When I told Jon about this, months ago, he immediately suggested that we start putting our own terms into general parlance via Rhythm Method songs, then created the first one on the spot: “She like mah mantelpiece! The mantelpiece is the bulge in the front of your pants.”

If anybody knows more of these, drop them off. With a little thought we could have our very own Rap Dictionary.

Things I Hate About Running

  • The way I look afterwards.
  • Fucking gnats.
  • My legs hurt all the time. It’s my own fault, obviously, for running five days a week. I’m building new muscle, too, which is kind of a novelty, but I think a lot of it is the fact that I’m running on concrete instead of grass. I wish there were something I could do about that. I am alone in my circle of acquaintances in that I’ve had good knees for most of my life, and I’d rather not lose them now.
  • Uphills.
  • Forgetting my towel for my shower afterwards. I’ve done it so frequently now that I finally taped a sign to the bathroom door to remind me. Running about naked is all well and good, but who wants to drip all over the linoleum?

Things I Love About Running

  • The dachshunds in somebody’s back yard at my end-of-West Lexington turnaround. They’re always very excited and concerned to see me, even though I’ve been coming by almost daily for a month.They remind me of our dachshund, Fritzi, who died a couple years ago and who had one of the most expressive faces I’ve ever seen.
  • Downhills. The dip between St. Mildreds and Fifth Street is awful on the way up, but on the way down coming back it’s like an obstacle course–a lot of head-level tree limbs and street signs to tap. Also, I’m one of a select group of people the world over who really understand how to run downhill, so I can really cut loose (the secret is to go ahead and start falling, and trust your legs to catch up).
  • Showers afterwards, which I like to start pretty hot and end icy. I feel like I’m running on auto a lot lately, so the shock of awareness that comes with the cold water is a rare and beautiful thing.
  • And speaking of cold water: running in the rain. I got to do that yesterday, and it ranks high on the list of Best Things There Is. It was hard rain, too, like of significantly higher humidity than your average pond. My clothes haven’t dried yet.

    Since yesterday I’ve been trying to quantify exactly what it is about running in the rain that’s so great, and I’ve yet to come up with anything concrete. It’s a certain I don’t know what.

    Partly it’s that you stay cool and your mouth doesn’t dry out, and partly it’s the feeling that you’re fighting something other than gravity and yourself, and partly it’s just the sense of abandon you get from realizing that it doesn’t matter how wet you are because you’re just going to get wetter. Maybe it’s the ozone. Or maybe it’s just that you get to look at the torrents of water and the mud and the clouds, and think “what kind of maniac would be out in this weather?” and then think “oh, yeah, me.”

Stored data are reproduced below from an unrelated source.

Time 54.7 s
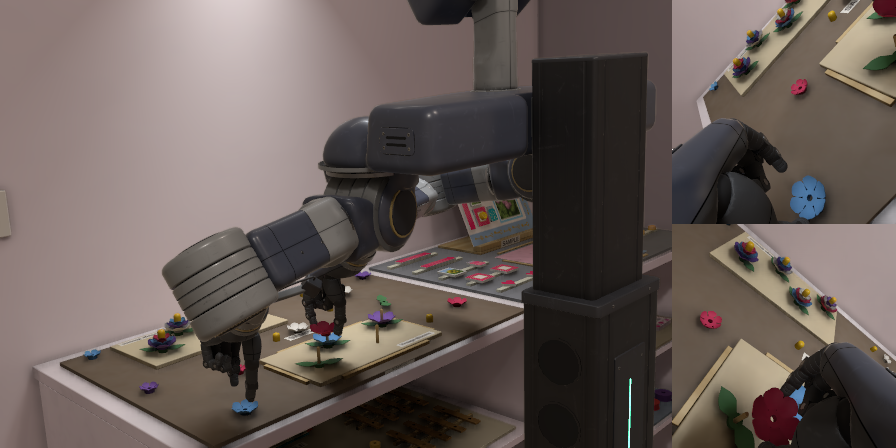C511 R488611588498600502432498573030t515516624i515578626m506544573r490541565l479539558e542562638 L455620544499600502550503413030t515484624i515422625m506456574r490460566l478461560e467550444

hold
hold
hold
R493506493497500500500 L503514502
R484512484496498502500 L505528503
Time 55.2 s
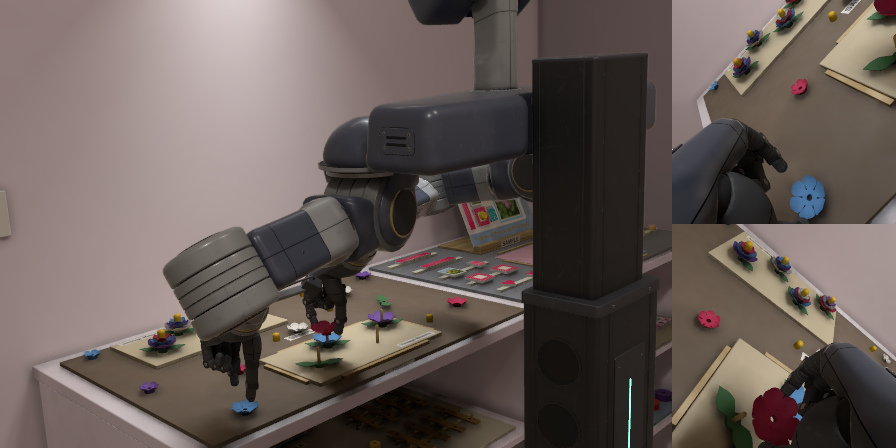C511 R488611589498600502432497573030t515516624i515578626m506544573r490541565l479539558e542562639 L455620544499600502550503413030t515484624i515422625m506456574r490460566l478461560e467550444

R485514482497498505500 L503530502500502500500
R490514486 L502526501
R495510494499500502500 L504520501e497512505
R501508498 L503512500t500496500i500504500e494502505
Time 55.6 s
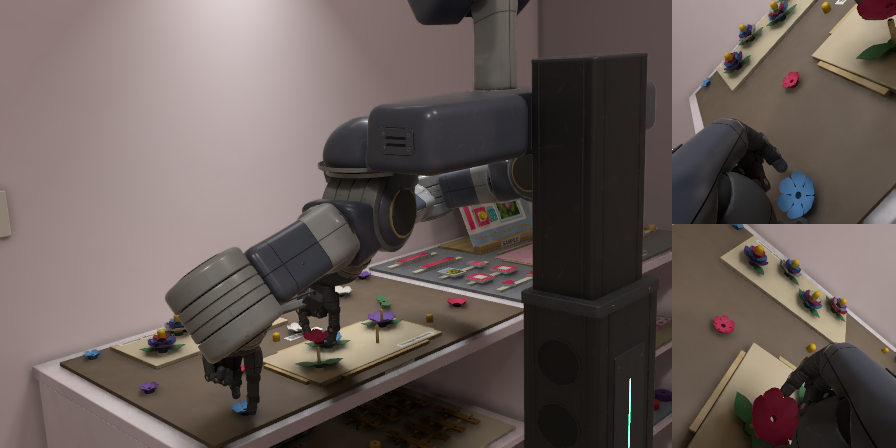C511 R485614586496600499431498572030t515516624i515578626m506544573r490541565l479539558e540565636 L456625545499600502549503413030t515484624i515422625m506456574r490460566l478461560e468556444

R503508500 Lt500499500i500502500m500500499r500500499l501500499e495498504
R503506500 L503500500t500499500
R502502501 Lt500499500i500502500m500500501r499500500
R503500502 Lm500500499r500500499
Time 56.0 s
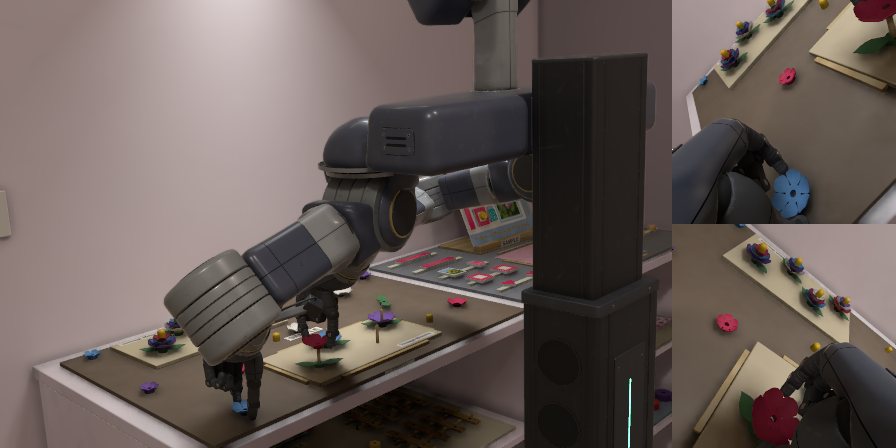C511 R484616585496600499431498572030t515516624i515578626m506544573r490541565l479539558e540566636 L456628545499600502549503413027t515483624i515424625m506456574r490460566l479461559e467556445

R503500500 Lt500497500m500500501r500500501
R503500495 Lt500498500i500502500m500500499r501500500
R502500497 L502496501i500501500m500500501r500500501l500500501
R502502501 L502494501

Things I Love AND Hate About Running

  • Schrodinger Point. There’s a day, about every couple weeks or so, when I realize I’ve just jogged almost my entire route without taking a break. It’s cool because, well, it means I’m stronger and faster and in better shape than I have been in a while. It’s simultaneously totally uncool, because it means I’m going to have to run longer or faster my next time out. Thus Schrodinger Point: it exists in both states at the same time! (This isn’t technically what Schrodinger was describing, but in this case accuracy is discarded in favor of sounding cool.)

Tonight: Elvis Costello!

with all the will in the world
diving for dear life

Super Super Thick!

Scanned from the back of a box containing a supercheesy sweatband my primary roommate bought. I want to name an acoustic techno album “Super Super Thick.” Also, itcould be applied to lots of people I know in an entirely different sense, and in fact to the people who designed thisbox, because guess what, kids? “Ultimate” actually means “last.”

FREE HAT

Possibly the most exciting spam offer I’ve ever gotten. And succinct!

not taken!

I think that about says it all. Watch this space!